What a Subdural Hematoma Looks Like on a CT Scan

A subdural hematoma involves a collection of blood that gathers on the surface of the brain, positioned beneath the dura mater, the outermost membrane covering the brain. This condition frequently develops following a head injury, even from seemingly minor trauma. When medical professionals suspect such an injury, a Computed Tomography (CT) scan of the head becomes the primary imaging tool for immediate detection in an emergency setting.

The Role of CT Scans in Diagnosis

A non-contrast head CT scan is widely recognized as the standard diagnostic procedure for individuals suspected of having a subdural hematoma. Its speed, typically completing in minutes, is particularly helpful in emergency situations where prompt diagnosis can significantly influence patient outcomes.

CT scanners are readily available in most emergency departments, making them accessible for immediate use. The technology also demonstrates a high sensitivity for detecting acute hemorrhage. While Magnetic Resonance Imaging (MRI) offers more detailed views, its longer scan time and lower accessibility make CT the initial and most practical step for rapid diagnosis in time-sensitive emergencies.

What a Subdural Hematoma Looks Like on a CT Scan

On a CT scan, a subdural hematoma typically presents with a distinctive crescent shape, appearing as a layer of blood conforming to the inner curve of the skull. The visual density of the blood collection on the scan changes significantly depending on how recently the bleed occurred.

When a subdural hematoma is acute, it appears bright white, or hyperdense, on the CT images. This is because fresh, clotted blood is dense and effectively blocks the X-rays used in the scan, resulting in a bright signal. As the blood ages, typically within a few weeks, the hematoma enters a subacute phase. During this stage, the blood begins to break down, and the collection may appear grayish, similar in density to the surrounding brain tissue.

Identifying subacute hematomas can sometimes be more challenging due to their similar density to brain tissue. Over weeks to months, a chronic subdural hematoma develops as the old blood continues to break down into a less dense, fluid-like substance. In this chronic phase, the hematoma appears dark gray or black, reflecting its lower density compared to brain tissue.

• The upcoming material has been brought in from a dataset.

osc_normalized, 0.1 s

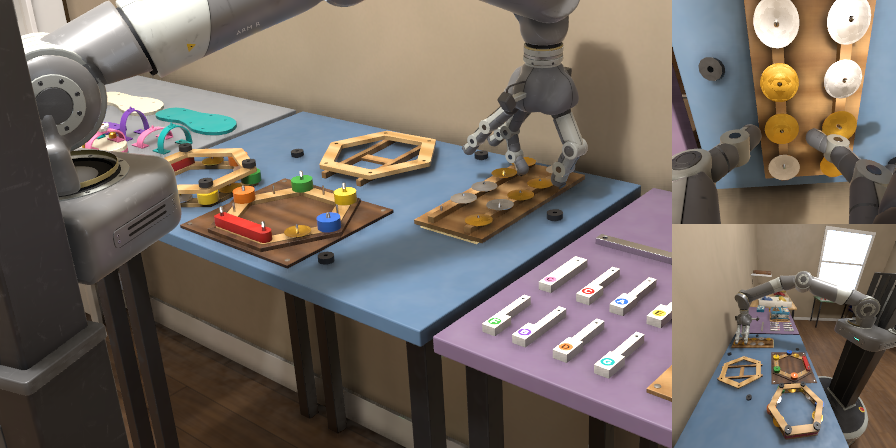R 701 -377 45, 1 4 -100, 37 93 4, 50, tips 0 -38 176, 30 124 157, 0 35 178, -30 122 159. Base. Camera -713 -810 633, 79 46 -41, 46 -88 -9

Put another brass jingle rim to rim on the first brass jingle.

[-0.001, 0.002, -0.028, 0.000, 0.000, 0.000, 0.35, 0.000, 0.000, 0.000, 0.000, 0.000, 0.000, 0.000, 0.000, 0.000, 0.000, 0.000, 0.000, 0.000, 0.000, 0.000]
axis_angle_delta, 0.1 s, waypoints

Interpreting the Scan’s Findings

Medical professionals interpret several aspects of the CT scan to gauge a subdural hematoma’s severity and guide treatment decisions. One important measurement is the size and thickness of the hematoma, quantifying the maximum width of the blood collection and estimating the volume of blood pressing on the brain.

Another finding is “mass effect,” which describes the degree to which the hematoma is compressing or pushing on adjacent brain structures. A particularly critical measurement is the “midline shift.” This occurs when the pressure from the hematoma is significant enough to displace the entire brain off-center from its normal position. A notable midline shift indicates dangerously high intracranial pressure and often signals an urgent need for medical intervention.

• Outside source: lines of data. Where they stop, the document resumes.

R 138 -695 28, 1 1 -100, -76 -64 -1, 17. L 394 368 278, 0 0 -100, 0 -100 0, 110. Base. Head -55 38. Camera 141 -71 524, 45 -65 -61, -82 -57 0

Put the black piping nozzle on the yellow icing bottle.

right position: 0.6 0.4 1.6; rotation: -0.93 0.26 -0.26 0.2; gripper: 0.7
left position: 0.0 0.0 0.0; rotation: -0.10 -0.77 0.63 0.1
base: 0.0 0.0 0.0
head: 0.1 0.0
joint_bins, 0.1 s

Follow-Up Imaging and Monitoring

After an initial diagnosis, CT scans play an important role in managing and monitoring subdural hematomas. For patients who undergo surgical intervention, post-operative CT scans are routinely performed to evaluate the surgical site. These scans help confirm that any residual blood has been removed and assess whether the brain has re-expanded to its normal position.

In cases where a subdural hematoma is managed non-surgically, repeat CT scans are performed periodically, often over days or weeks. These follow-up scans are used to monitor the hematoma’s progression, ensuring it is not enlarging and is slowly resolving on its own. The repeat imaging helps clinicians track the size and density changes, guiding decisions about continued observation versus potential intervention if the condition worsens.